This is all accomplished basically through a filter bank. In an
ideal world, each filter in the filter bank would cover one critical
band, but equal-sized bands are used because they make the calculations
much, much easier to perform. Each subband is then processed to
take advantage of auditory masking.
The basic steps for encoding are (1) time-align audio data (2) convert
audio to a frequency domain representation, (3) process spectral values
into groupings related to critical-band widths, (4) separate spectral
values into tonal and non-tonal components, (5) apply a spreading
function, (6) set a lower bound for threshold values, (7) find the
masking threshold for each subband, and (8) calculate the
signal-to-mask ratio. At this point, you have everything you need
to quantize each band and package them up.

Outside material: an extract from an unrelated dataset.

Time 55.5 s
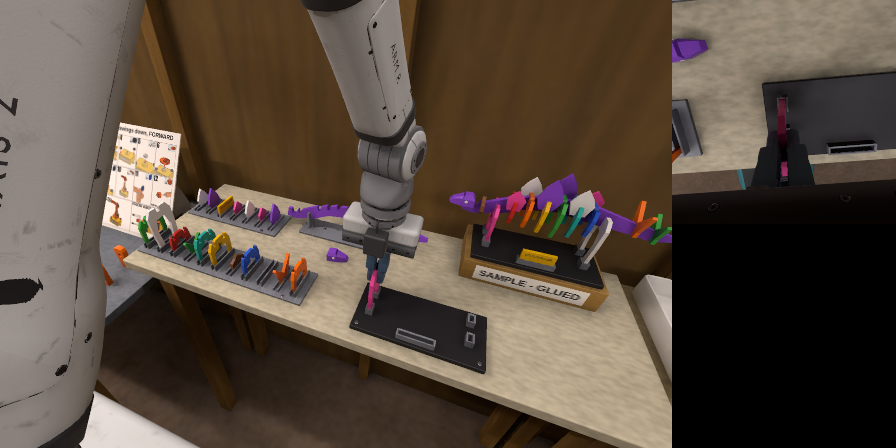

There are three layers of MPEG. The first layer is the simplest
and fastest to compute. The second layer is a bit more
high-fidelity with bigger frames and a slightly more intelligent
encoding. MP3, the third layer, does a couple more intelligent
things in the pre-processing phase and then basically goes all-out to
get the most compressed encoding possible. The compression
tricks include nonuniform quantization and entropy coding of data
layers.
Thoughts:
I wonder who the MPEG team's "expert listeners" were who were used to
test the standard. Were they audio engineers? Audiophiles?
I also wonder what kind of equipment they used to present the
audio. A bad pair of headphones can mask a large number of sins.
During the analysis phase, MPEG layer 1 models each sub-band in terms
of tonal and nontonal components. Pan points out that "[i]n
effect, model 1 converts nontonal components into a form of tonal
component." I wonder if this means that MPEG 1 would work better
on music than on something nontonal like rain drops or waves crashing.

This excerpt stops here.